Pour la petite histoire, je vous rappellerai, que madame de Maintenon, favorite du roi Louis XIV a franchi elle aussi ce célèbre col en chaise à porteurs, pour depuis Bagnères de Bigorre, aller prendre les eaux à Barèges sur le versant ouest. Passer si haut dans cet équipage relève d'une vraie prouesse, ce qui relègue nos exploits vélocipédiques à une pâle figuration.

Nous ne reviendrons pas toutefois bredouilles de cette escalade, en cueillant dans les premiers lacets au-dessus de la Mongie, le col d'Iris (2115 m) le bien nommé.

Si "conquérir les cimes, et jouir", est notre devise, il nous faut sans cesse repartir de tout en bas, pour se hisser tout en haut. En bas, ce jour-là, c'est Mauléon Barouse (475m), petit village du Haut Comminges, où nous emprunterons une petite route campagnarde longeant l'Ourse, torrent aux eaux vives et chantantes, qui grossit plus en aval la royale Garonne, entrée en France au Pont du Roi. Sur les huit premiers kilomètres, nous remontons tranquillement en "fumant la pipe" la baigt (1) de l'Ourse, en croisant les hameaux confidentiels de Ferrère et Saint Néré, où est exploitée une usine d'embouteillage d'eau de source bien intégrée au site.

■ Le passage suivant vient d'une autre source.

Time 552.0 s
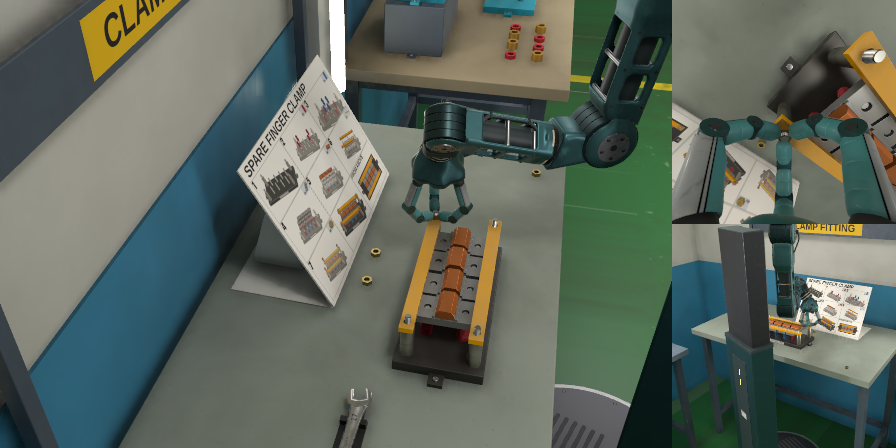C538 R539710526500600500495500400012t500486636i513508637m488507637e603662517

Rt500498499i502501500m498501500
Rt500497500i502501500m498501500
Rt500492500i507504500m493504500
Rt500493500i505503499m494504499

A partir des Granges de Grouhes, le cyclo doit impérativement choisir, soit bifurquer sur la dextre via le domaine de ski de fond d'Areng, soit opter sur sa senestre pour la conquête du Port de Bales (1755m), l'Ourse notre compagne de surface jusqu'alors, trouve son passage vers sa source au fond d'une gorge de plus en plus profonde, creusée au fil des siècles. Ca monte, ça monte, encore, encore et toujours. Le pourcentage est marqué, et nous tentons d'apercevoir en vain le torrent, que nous retrouverons bien plus tard après un long détour, sur un pla (2) de verdure, cerclé de bois touffus où paissent des vaches paisibles. Ici, l'herbe est grasse et bien verte, l'eau est pure, l'air est sain, tout est réuni pour produire une viande de grande qualité.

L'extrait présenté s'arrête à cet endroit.